Up front, I have to say, that I have not yet run ocfs2 myself.

(In reply to comment #0)
> I have configured ocfs2 on a 2-node sles10-sp2-cluster.
> The recover-lock-file is on the ocfs2-mounted /data-prod. It's
> /data-prod/ctdb/reclock.lock, which is accessible from both nodes.
> Startin ctdbd on the first node "leenderts" goes fine.
> But when starting it on the second node "nodtvedt", I get this error in
> log.ctdb on "leenderts":
> 
> 2009/10/02 23:04:13.073230 [27137]: Taking out recovery lock from recovery
> daemon
> 2009/10/02 23:04:13.073278 [27137]: Take the recovery lock
> 2009/10/02 23:04:13.073319 [27137]: Recovery lock taken successfully
> 2009/10/02 23:04:13.073360 [27137]: Recovery lock taken successfully by
> recovery daemon
> 2009/10/02 23:04:13.181695 [27137]: ctdb_control error: 'managed to lock
> reclock file from inside daemon'
> 2009/10/02 23:04:13.181728 [27137]: ctdb_control error: 'managed to lock
> reclock file from inside daemon'
> 2009/10/02 23:04:13.181741 [27137]: Async operation failed with ret=-1 res=-1
> opcode=16
> 2009/10/02 23:04:13.181752 [27137]: Async wait failed - fail_count=1
> 2009/10/02 23:04:13.181801 [27137]: server/ctdb_recoverd.c:282 Unable to set
> recovery mode.
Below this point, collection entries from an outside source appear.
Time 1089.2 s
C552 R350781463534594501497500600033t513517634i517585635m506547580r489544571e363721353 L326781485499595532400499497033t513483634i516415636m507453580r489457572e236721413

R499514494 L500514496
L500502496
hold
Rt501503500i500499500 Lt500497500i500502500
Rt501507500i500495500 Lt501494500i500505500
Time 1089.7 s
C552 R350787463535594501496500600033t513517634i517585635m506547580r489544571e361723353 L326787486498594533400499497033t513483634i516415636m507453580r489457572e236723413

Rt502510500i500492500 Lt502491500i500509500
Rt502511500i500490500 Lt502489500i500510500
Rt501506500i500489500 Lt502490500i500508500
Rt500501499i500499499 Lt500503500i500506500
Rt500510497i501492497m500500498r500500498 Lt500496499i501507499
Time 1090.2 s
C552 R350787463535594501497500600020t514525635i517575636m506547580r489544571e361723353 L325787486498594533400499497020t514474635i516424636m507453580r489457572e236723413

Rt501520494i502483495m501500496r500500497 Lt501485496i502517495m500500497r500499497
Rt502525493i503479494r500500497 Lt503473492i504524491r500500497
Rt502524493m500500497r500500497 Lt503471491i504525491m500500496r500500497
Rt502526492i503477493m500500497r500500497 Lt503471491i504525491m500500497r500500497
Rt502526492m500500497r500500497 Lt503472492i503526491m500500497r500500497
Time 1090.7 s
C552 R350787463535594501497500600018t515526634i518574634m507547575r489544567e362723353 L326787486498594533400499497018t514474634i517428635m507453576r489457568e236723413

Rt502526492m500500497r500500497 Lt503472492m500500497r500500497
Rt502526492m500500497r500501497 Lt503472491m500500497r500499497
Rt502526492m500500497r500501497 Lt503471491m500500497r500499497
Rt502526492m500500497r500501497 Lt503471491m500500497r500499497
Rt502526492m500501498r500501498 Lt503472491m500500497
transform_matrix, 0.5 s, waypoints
Recovery failed.
> 2009/10/02 23:04:13.181813 [27137]: server/ctdb_recoverd.c:1396 Unable to set
> recovery mode to normal on cluster
> 
> 
> They keep repeeting about once a second or so.
> 
> On the other node, nodtvedt, I get: 
> 
> 2009/10/02 22:45:15.650092 [20267]: ERROR: recovery lock file
> /data-prod/ctdb/reclock.lock not locked when recovering!
> 
> in log.ctdb, repeating about once per second.
> 
> Shouldn't ocfs2-1.4 support having the recovery-lock-file ?
> I have not yet configured samba, as I won't ctdb to work first.

Ok, you have a problem with the posix fcntl byte range lock support on your file system

> I have not yet configured samba, as I won't ctdb to work first.

Right, this is best.
Did you run the ping_pong test?
see: http://wiki.samba.org/index.php/Ping_pong
The ping_pong program is included in the ctdb package in newer versions.

What is your kernel version?

I think the kernel version is critical for telling whether sufficient support for posix locks on ocfs2 is available on your system.

Jim: Can you give details on that?

Cheers - Michael
Comment 3 Jim McDonough 2009-11-24 07:37:42 UTC
The sles10-sp2 level of ocfs2 does not support cluster-aware posix locking.  This was added later in the 1.4 series.  On sles, it's not available until sles11...with HAE.